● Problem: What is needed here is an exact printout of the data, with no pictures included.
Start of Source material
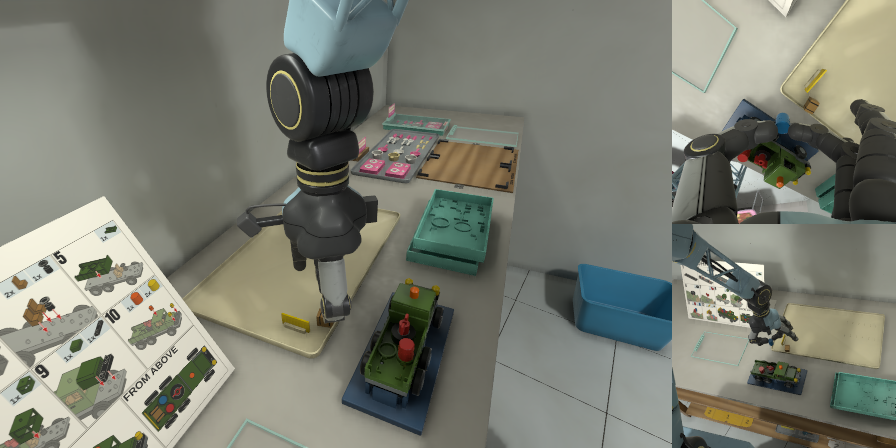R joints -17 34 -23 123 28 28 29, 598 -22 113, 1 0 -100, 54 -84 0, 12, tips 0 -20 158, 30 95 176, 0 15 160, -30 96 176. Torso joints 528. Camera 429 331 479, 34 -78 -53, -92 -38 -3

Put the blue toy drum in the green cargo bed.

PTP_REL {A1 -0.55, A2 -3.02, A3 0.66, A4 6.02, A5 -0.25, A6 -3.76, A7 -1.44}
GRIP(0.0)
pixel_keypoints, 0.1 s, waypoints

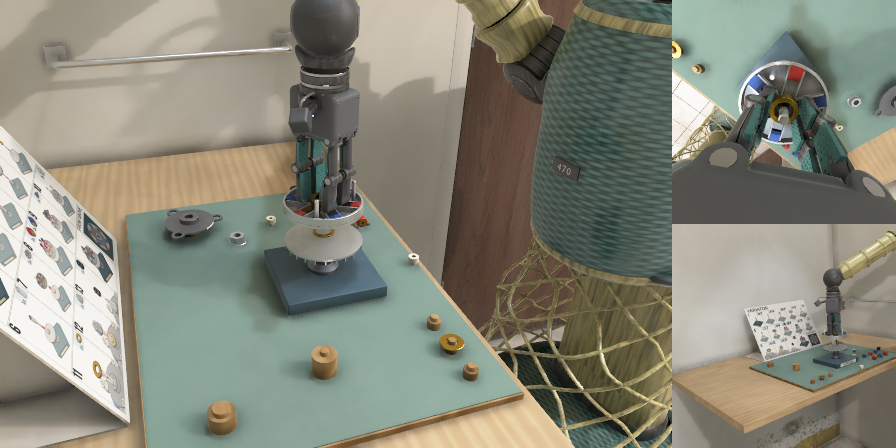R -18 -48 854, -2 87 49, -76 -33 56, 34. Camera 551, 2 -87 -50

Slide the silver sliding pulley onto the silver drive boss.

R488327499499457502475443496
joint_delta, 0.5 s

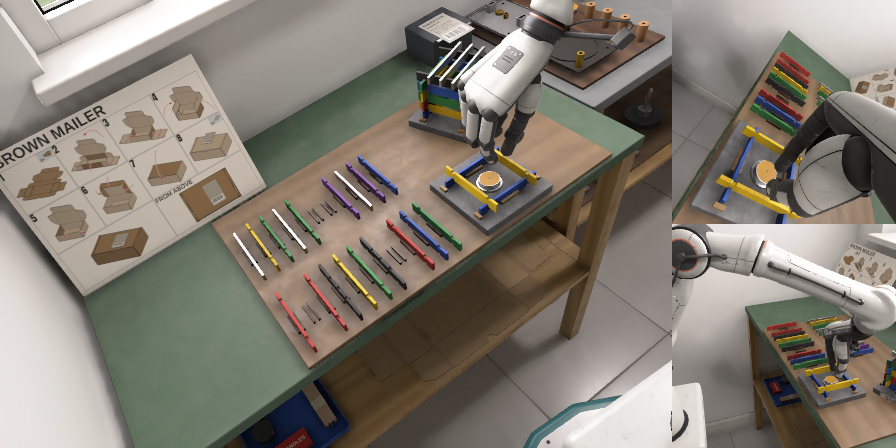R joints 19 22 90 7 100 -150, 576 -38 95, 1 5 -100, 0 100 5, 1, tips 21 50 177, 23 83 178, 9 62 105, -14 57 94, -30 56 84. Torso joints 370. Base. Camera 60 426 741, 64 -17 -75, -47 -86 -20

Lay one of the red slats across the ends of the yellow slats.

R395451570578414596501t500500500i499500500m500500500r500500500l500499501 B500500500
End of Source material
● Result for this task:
R joints -17 34 -23 123 28 28 29, 598 -22 113, 1 0 -100, 54 -84 0, 12, tips 0 -20 158, 30 95 176, 0 15 160, -30 96 176. Torso joints 528. Camera 429 331 479, 34 -78 -53, -92 -38 -3

Put the blue toy drum in the green cargo bed.

PTP_REL {A1 -0.55, A2 -3.02, A3 0.66, A4 6.02, A5 -0.25, A6 -3.76, A7 -1.44}
GRIP(0.0)
pixel_keypoints, 0.1 s, waypoints

R -18 -48 854, -2 87 49, -76 -33 56, 34. Camera 551, 2 -87 -50

Slide the silver sliding pulley onto the silver drive boss.

R488327499499457502475443496
joint_delta, 0.5 s

R joints 19 22 90 7 100 -150, 576 -38 95, 1 5 -100, 0 100 5, 1, tips 21 50 177, 23 83 178, 9 62 105, -14 57 94, -30 56 84. Torso joints 370. Base. Camera 60 426 741, 64 -17 -75, -47 -86 -20

Lay one of the red slats across the ends of the yellow slats.

R395451570578414596501t500500500i499500500m500500500r500500500l500499501 B500500500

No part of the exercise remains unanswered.